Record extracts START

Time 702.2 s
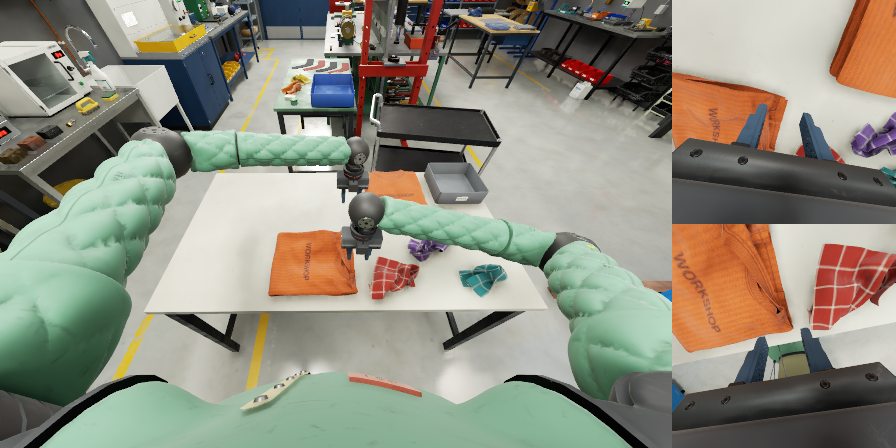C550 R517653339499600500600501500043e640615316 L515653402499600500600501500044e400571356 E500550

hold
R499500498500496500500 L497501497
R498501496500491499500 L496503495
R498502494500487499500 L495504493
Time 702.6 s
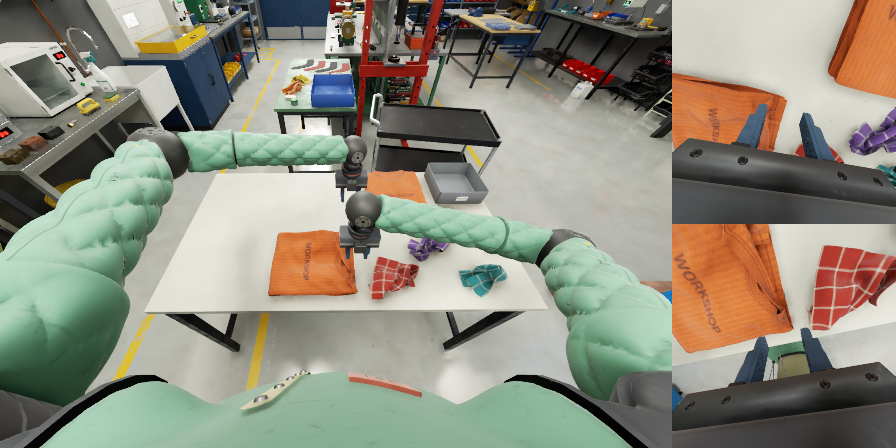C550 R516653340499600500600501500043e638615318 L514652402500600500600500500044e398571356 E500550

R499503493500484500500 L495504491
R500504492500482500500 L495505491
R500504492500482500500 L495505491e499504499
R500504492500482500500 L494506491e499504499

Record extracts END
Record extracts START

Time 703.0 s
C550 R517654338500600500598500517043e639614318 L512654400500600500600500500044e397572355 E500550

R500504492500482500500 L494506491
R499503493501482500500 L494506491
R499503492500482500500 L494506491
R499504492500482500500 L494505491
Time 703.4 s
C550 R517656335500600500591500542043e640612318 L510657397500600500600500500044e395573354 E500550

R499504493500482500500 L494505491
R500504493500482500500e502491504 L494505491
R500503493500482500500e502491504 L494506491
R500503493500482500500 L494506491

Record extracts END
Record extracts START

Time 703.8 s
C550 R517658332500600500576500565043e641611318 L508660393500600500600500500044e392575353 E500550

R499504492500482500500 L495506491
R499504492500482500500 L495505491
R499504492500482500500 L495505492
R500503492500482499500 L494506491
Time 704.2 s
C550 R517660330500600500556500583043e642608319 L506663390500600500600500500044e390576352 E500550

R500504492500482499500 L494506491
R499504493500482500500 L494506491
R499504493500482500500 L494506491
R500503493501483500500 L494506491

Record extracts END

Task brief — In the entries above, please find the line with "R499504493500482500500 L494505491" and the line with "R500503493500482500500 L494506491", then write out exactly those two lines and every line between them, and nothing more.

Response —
R499504493500482500500 L494505491
R500504493500482500500e502491504 L494505491
R500503493500482500500e502491504 L494506491
R500503493500482500500 L494506491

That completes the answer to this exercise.